As always, an example will help. As it turns out, the graph that we build is always the same. It's just where we stop that's different. So, when we start, here's our graph and BFSQ. I'm keeping track of the shortest path to each node in the SP variable:

We process the node, and that will create a new node by copying the emoticon to the clipboard. As it turns out, you can't delete the emoticon, because that will make zero emoticons, and if you paste the clipboard, you end up going back to the starting node. Here's the graph:

We process (1,1) now, as it is on the head of the BFSQ, and that will create a new node (2,1).
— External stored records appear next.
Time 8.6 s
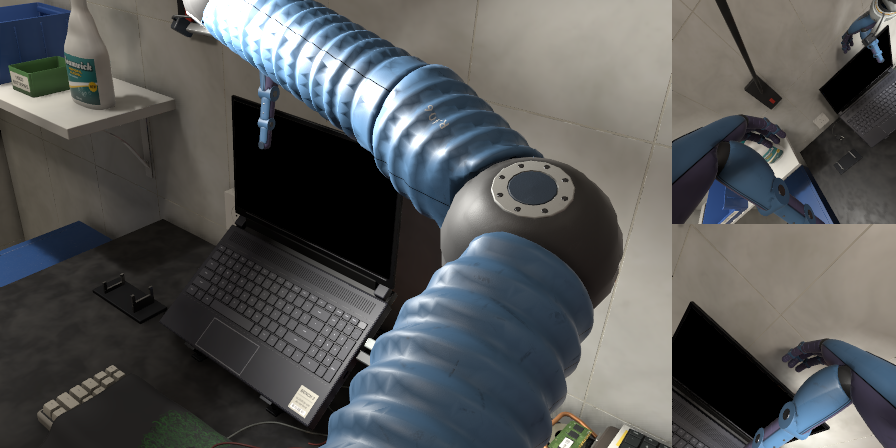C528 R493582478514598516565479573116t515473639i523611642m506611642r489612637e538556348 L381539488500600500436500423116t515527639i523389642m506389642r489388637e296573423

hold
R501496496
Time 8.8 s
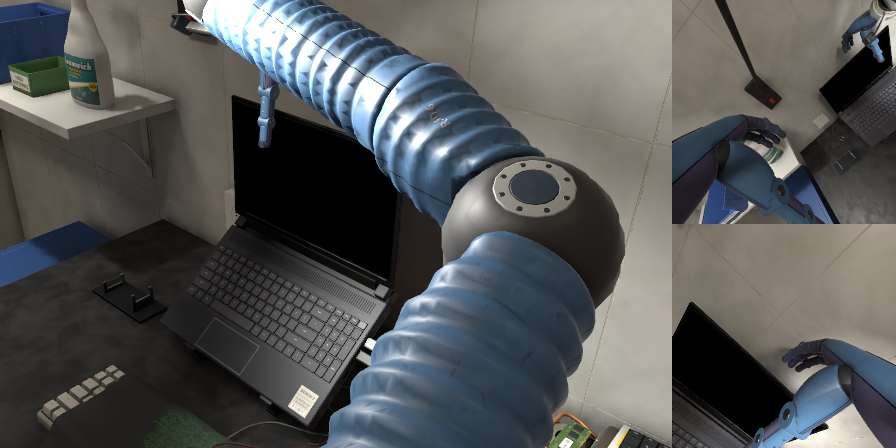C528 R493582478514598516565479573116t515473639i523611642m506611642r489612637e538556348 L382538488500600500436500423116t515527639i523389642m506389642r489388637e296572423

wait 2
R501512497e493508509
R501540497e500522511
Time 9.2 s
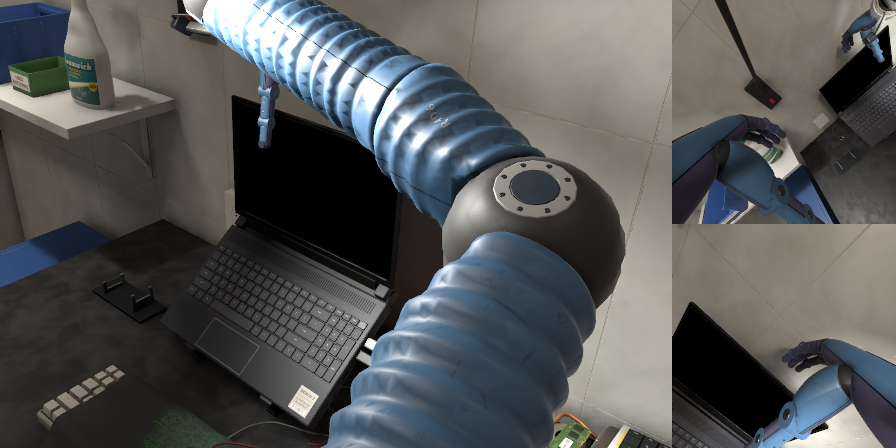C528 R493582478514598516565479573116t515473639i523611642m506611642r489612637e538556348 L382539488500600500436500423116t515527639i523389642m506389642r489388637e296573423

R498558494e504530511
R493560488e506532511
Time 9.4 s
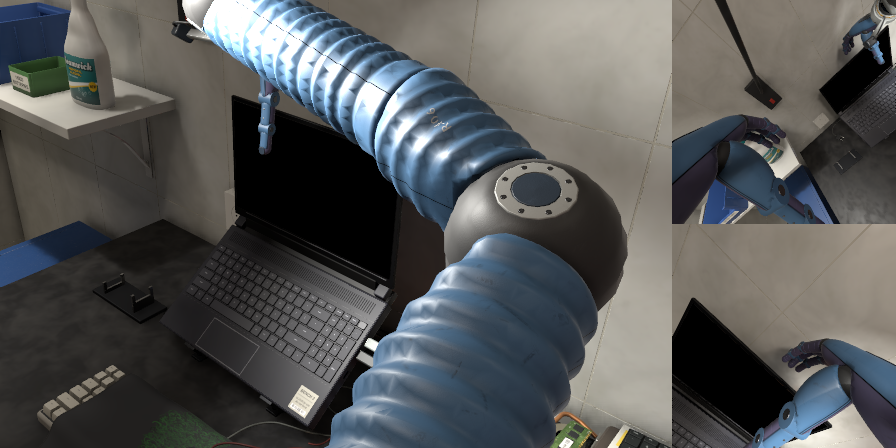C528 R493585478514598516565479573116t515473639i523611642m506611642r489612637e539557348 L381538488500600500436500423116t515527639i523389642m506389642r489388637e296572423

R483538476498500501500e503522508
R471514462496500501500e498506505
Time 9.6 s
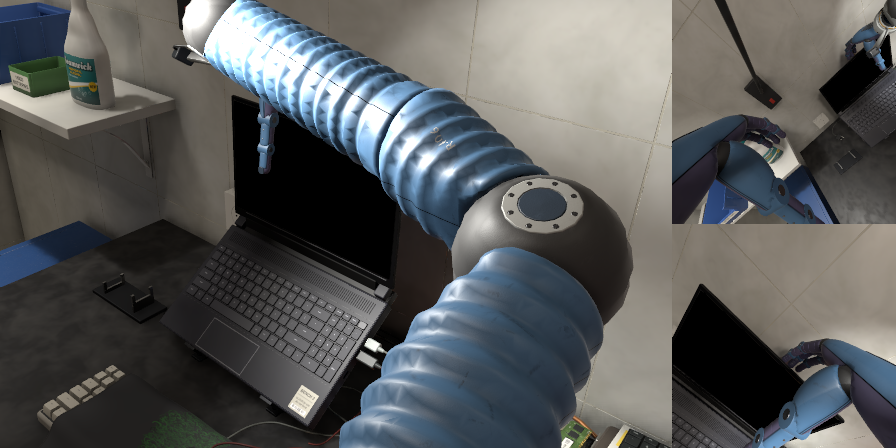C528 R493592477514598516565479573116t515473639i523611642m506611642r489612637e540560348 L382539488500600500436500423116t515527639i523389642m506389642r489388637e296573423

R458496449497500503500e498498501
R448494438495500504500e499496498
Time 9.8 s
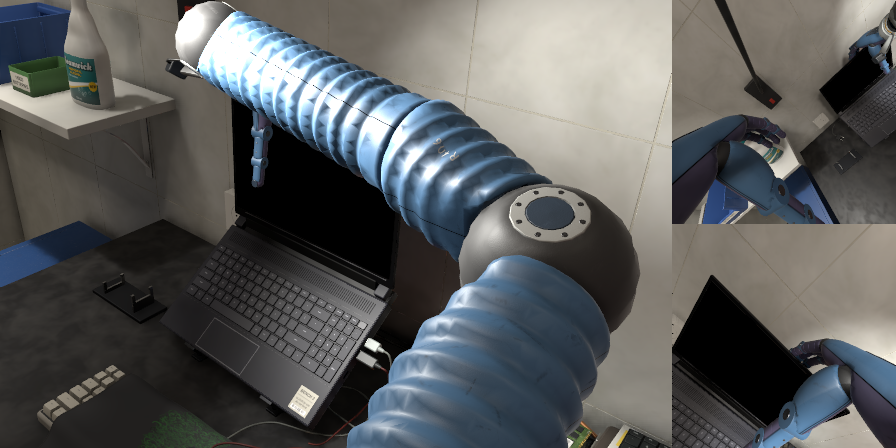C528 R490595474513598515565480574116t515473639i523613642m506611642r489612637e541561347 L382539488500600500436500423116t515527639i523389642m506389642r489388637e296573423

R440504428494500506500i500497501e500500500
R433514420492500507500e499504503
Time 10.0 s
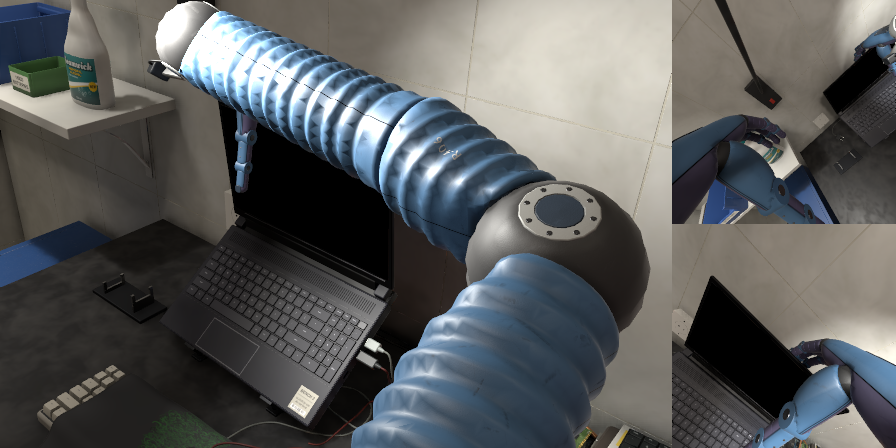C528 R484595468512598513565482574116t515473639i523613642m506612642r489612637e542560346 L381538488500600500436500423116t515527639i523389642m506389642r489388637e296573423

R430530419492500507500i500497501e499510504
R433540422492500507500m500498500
As before, we can't delete the emoticon, and now if we copy the emoticons to the clipboard, we simply go back to (1,1):

We process (2,1) and that will create two new nodes: (3,1) by pasting, and (2,2) by copying. If you delete, you'll go back to node (1,1). Here's the graph. The BFSQ could have (3,1) or (2,2) first -- it just depends on which order you create them.

I'm showing one more step -- processing (2,2). That creates two more new nodes: (1,2) by deleting and (4,2) by pasting. Here's the graph and BFSQ:

I'm going to stop here -- by this point, you should see how we get examples 0 and 1 (and even 2, because (4,2) will have an edge to (6,2)).

### My Solution

My solution is in Solution.cpp. I use a string to label the nodes "e,c". I also use a map, keyed on the strings, to hold the shortest paths. I can tell whether a node exists by checking the map for its label. I use sprintf() to create labels, and sscanf() to turn a label into e and c.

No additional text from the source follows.